118 For $M=V$ the Steiner tree is identical to the MST, but if we allow an~arbitrary
119 choice of the mandatory vertices, it is NP-hard. This has been proven by Garey and Johnson
120 \cite{garey:steiner,garey:rectisteiner} for not only the graph version with
121 weights $\{1,2\}$, but also for the planar version with Euclidean or rectilinear
122 metric. There is a~polynomial approximation algorithm with ratio $5/3$ for
123 graphs due to Pr\"omel and Steger \cite{proemel:steiner} and a~polynomial-time
124 approximation scheme for the Euclidean Steiner tree in an~arbitrary dimension
125 by Arora \cite{arora:tspapx}.
127 \paran{Approximating the weight of the MST}
128 Sometimes we are not interested in the actual edges forming the MST and only
129 the weight matters.
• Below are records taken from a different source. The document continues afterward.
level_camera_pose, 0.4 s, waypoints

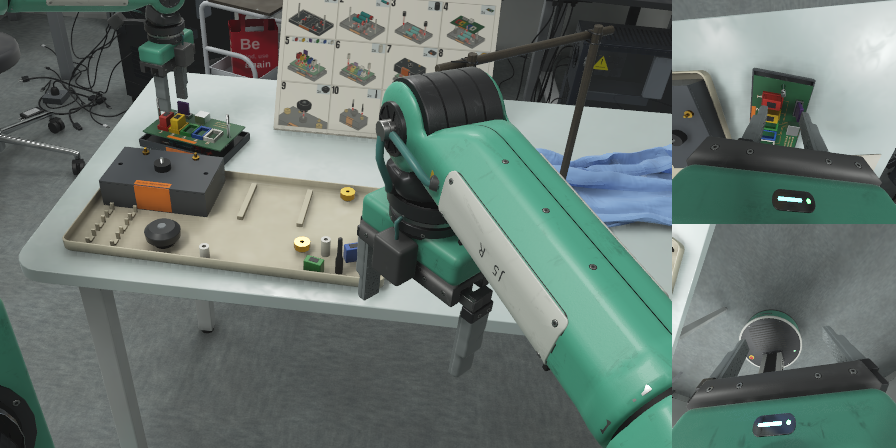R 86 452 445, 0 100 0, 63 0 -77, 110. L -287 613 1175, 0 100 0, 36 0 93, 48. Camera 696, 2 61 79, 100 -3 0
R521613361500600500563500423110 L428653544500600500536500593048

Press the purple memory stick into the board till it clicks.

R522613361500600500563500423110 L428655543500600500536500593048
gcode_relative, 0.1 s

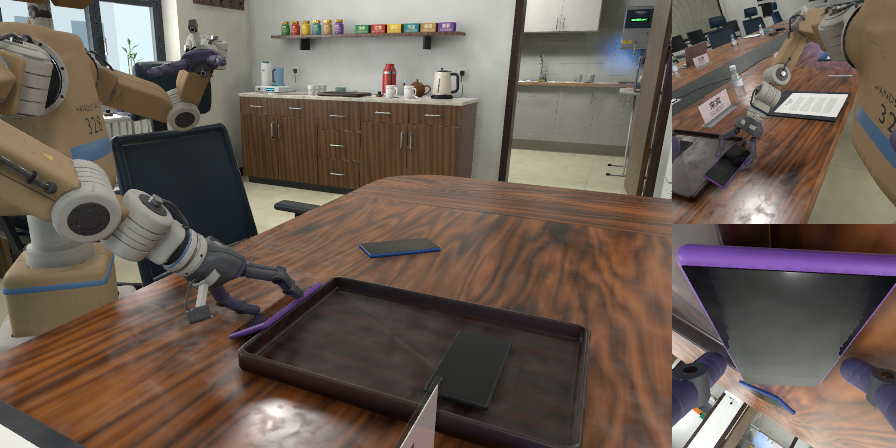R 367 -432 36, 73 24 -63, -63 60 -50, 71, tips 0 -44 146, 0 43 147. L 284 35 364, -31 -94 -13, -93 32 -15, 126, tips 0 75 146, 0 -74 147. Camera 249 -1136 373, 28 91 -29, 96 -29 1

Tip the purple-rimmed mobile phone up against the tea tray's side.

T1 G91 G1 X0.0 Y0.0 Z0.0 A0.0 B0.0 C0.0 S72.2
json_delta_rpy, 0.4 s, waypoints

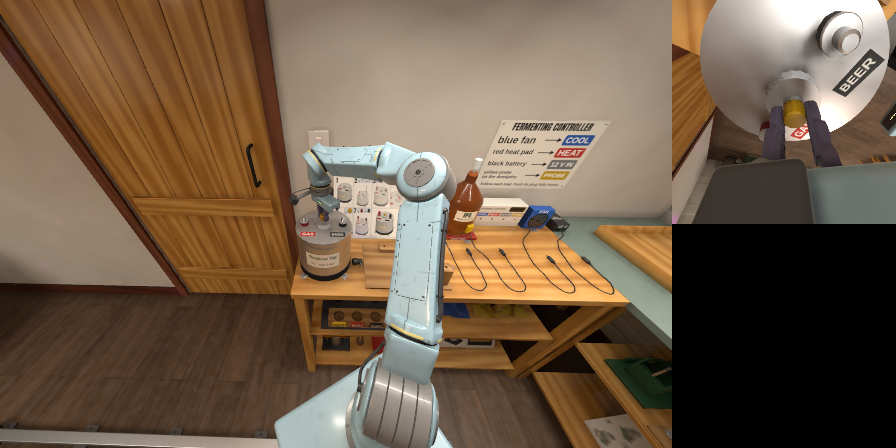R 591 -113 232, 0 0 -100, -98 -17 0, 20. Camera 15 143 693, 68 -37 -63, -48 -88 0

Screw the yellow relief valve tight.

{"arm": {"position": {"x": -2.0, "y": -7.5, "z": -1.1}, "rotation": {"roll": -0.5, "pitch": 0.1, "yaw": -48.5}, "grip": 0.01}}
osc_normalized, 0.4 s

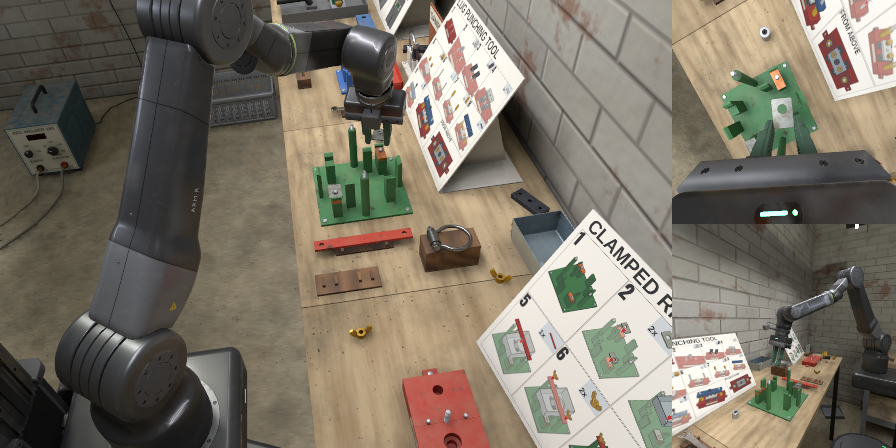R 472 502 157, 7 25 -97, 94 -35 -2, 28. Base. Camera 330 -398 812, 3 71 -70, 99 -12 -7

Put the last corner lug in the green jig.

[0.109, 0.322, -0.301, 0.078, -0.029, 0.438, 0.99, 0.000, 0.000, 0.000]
If we are willing to put up with a~randomized approximation,
130 we can even achieve sub-linear complexity. Chazelle et al.~\cite{chazelle:mstapprox}
131 have shown an~algorithm which, given $0 < \varepsilon < 1/2$, approximates
132 the weight of the MST of a~graph with average degree~$d$ and edge weights from the set
133 $\{1,\ldots,w\}$ in time $\O(dw\varepsilon^{-2}\cdot\log(dw/\varepsilon))$,
134 producing a~weight which has relative error at most~$\varepsilon$ with probability
135 at least $3/4$. They have also proven an~almost matching lower bound $\Omega(dw\varepsilon^{-2})$.
137 For the $d$-dimensional Euclidean case, there is a~randomized approximation
138 algorithm by Czumaj et al.~\cite{czumaj:euclidean} which with high probability
139 produces a~spanning tree within relative error~$\varepsilon$ in $\widetilde\O(\sqrt{n}\cdot \poly(1/\varepsilon))$\foot{%
140 $\widetilde\O(f) = \O(f\cdot\log^{\O(1)} f)$ and $\poly(n)=n^{\O(1)}$.}
141 queries to a~data structure containing the points. The data structure is expected
142 to answer orthogonal range queries and cone approximate nearest neighbor queries.
143 There is also a~$\widetilde\O(n\cdot \poly(1/\varepsilon))$ time approximation
144 algorithm for the MST weight in arbitrary metric spaces by Czumaj and Sohler \cite{czumaj:metric}.
145 (This is still sub-linear since the corresponding graph has roughly $n^2$ edges.)